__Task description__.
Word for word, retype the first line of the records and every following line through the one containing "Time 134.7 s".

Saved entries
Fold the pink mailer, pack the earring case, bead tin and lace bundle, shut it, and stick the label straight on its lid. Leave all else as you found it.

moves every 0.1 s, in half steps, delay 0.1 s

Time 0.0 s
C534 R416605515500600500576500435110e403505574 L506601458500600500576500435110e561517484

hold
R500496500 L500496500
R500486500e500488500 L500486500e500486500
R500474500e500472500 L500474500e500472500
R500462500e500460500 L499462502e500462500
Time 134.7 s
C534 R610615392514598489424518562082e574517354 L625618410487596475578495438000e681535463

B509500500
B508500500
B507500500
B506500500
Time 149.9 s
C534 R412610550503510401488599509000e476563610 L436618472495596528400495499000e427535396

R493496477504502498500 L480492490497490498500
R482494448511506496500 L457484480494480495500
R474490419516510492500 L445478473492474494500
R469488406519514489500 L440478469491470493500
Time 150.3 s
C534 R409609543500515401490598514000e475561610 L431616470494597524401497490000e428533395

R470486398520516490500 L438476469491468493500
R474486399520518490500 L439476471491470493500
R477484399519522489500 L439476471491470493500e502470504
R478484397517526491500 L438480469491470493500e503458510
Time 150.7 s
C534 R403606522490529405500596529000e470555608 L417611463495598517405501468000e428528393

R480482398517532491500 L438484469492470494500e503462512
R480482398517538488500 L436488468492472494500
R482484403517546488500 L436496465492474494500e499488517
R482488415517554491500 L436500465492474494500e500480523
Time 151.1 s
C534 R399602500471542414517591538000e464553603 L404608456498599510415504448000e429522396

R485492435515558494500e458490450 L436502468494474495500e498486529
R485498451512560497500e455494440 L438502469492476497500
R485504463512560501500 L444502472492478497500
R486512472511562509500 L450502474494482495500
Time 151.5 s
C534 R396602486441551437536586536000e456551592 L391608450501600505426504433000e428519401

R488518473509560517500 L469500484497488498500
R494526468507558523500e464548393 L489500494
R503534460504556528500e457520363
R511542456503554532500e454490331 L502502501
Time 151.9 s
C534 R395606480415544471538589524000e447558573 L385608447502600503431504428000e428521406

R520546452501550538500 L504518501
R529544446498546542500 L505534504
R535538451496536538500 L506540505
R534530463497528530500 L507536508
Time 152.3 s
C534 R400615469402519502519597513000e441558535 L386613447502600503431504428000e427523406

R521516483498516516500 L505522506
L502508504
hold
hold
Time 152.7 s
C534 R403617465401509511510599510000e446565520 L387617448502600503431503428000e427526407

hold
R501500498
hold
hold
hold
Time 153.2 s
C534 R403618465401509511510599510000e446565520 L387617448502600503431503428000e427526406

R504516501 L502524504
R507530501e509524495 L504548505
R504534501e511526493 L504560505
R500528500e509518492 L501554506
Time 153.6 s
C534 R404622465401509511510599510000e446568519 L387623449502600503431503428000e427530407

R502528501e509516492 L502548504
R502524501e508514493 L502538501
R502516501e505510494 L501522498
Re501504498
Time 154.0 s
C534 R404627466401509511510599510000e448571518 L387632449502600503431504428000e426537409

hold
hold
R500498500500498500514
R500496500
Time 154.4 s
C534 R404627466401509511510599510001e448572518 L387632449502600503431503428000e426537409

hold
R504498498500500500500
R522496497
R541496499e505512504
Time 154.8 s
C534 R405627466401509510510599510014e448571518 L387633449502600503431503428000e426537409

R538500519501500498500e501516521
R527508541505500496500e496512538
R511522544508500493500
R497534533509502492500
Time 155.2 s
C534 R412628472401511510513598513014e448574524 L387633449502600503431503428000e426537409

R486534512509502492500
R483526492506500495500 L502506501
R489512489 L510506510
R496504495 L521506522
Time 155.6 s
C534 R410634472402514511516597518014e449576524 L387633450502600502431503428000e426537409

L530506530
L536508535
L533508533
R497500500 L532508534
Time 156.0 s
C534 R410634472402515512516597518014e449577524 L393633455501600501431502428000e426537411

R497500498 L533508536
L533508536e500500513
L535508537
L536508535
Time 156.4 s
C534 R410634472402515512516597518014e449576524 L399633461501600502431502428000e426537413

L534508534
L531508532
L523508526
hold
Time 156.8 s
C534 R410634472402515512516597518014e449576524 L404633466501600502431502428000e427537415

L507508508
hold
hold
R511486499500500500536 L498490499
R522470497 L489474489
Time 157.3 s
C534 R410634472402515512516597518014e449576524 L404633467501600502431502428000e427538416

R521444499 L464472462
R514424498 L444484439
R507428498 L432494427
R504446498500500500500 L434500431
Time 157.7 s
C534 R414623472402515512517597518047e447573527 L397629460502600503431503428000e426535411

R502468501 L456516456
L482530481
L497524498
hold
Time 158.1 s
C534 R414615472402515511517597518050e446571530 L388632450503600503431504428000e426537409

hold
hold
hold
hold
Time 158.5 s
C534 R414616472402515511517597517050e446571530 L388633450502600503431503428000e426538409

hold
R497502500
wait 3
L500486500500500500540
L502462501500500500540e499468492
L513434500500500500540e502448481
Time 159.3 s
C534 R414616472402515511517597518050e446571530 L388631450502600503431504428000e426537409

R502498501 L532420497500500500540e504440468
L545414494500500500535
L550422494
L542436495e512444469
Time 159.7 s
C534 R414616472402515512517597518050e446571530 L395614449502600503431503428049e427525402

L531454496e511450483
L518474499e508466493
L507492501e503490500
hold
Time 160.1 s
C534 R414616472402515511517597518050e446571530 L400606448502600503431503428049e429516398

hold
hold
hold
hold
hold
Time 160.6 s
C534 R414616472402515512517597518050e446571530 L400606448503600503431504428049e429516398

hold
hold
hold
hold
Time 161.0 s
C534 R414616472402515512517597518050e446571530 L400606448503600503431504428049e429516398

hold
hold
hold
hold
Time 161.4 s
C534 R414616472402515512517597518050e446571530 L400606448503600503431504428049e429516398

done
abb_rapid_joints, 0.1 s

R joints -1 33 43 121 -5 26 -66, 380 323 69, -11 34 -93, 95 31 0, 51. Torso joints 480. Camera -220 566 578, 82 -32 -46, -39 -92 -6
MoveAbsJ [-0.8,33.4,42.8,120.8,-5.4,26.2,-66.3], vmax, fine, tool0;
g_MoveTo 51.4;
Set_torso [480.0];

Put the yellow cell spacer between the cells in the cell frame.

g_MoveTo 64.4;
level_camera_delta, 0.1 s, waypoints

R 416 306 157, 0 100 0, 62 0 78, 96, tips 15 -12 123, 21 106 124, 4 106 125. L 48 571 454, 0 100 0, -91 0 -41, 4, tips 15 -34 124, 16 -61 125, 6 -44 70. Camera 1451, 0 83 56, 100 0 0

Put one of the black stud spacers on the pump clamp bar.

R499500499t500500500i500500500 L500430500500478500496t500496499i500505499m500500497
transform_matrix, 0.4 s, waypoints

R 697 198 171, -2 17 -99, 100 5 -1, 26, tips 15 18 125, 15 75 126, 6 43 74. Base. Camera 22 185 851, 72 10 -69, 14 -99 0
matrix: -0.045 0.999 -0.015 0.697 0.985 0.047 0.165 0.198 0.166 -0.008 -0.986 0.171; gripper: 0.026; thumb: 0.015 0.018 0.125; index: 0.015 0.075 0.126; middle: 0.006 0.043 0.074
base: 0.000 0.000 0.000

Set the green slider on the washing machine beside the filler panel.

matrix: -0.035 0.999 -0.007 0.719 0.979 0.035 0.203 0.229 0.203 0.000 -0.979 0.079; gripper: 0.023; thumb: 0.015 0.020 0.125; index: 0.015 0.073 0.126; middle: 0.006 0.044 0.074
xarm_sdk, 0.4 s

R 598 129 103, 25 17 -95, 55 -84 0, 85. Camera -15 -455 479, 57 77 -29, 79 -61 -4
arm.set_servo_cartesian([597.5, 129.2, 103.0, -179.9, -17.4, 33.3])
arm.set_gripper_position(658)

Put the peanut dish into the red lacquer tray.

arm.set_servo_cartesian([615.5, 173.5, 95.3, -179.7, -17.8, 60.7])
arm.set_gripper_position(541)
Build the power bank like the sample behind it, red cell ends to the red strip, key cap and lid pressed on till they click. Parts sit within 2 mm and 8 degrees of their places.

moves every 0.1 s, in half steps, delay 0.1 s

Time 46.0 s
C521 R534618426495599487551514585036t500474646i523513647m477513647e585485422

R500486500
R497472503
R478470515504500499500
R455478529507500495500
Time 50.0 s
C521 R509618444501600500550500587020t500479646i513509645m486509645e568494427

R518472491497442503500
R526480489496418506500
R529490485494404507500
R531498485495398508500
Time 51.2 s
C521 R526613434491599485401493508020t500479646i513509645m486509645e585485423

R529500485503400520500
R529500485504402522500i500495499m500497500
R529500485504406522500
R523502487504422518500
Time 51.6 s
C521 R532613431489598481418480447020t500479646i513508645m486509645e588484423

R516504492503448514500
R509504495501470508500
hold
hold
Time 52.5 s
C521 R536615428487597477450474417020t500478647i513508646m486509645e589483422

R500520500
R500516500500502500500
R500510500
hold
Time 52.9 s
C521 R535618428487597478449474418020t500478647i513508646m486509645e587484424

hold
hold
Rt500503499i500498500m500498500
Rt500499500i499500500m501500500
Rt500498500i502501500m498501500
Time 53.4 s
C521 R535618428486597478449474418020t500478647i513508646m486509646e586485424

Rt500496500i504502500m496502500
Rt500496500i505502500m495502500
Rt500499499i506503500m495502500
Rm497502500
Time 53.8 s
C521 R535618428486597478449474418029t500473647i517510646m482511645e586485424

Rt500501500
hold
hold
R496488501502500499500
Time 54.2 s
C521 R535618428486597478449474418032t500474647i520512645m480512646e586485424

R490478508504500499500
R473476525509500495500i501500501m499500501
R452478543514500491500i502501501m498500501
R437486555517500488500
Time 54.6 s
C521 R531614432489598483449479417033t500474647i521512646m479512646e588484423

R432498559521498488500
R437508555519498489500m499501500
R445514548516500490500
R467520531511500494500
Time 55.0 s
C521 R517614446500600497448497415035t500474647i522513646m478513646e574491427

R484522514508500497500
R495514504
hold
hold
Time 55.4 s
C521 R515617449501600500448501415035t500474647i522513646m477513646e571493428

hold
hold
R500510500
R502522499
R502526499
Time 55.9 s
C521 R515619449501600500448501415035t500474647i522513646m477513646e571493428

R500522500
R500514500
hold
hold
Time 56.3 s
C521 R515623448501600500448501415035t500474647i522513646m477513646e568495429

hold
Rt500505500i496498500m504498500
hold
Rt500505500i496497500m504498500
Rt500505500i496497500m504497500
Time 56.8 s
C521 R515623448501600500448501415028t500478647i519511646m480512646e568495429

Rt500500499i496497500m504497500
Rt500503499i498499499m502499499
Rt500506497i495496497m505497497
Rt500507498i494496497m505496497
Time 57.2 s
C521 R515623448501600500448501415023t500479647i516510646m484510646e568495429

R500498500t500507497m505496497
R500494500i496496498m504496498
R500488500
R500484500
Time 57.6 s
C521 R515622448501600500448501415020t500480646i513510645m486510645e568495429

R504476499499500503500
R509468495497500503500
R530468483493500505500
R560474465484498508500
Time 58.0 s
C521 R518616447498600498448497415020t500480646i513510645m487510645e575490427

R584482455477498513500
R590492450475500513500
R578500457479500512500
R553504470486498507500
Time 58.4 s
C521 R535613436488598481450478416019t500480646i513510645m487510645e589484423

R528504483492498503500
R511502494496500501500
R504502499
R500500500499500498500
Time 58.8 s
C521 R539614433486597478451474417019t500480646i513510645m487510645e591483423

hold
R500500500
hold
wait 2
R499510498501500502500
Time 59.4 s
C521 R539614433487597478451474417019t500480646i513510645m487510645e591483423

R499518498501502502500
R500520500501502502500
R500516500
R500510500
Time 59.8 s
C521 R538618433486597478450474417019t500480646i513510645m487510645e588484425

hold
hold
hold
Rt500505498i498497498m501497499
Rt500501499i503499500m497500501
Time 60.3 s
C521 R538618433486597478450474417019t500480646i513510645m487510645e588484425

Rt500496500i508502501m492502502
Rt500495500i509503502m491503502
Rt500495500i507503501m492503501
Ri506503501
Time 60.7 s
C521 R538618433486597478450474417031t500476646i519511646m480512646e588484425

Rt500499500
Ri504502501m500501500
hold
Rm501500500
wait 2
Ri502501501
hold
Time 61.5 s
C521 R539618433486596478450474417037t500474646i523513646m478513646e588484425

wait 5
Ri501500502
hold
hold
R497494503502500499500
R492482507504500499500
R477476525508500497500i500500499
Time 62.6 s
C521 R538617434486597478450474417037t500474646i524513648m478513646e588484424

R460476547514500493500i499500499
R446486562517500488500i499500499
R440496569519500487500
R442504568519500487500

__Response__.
Fold the pink mailer, pack the earring case, bead tin and lace bundle, shut it, and stick the label straight on its lid. Leave all else as you found it.

moves every 0.1 s, in half steps, delay 0.1 s

Time 0.0 s
C534 R416605515500600500576500435110e403505574 L506601458500600500576500435110e561517484

hold
R500496500 L500496500
R500486500e500488500 L500486500e500486500
R500474500e500472500 L500474500e500472500
R500462500e500460500 L499462502e500462500
Time 134.7 s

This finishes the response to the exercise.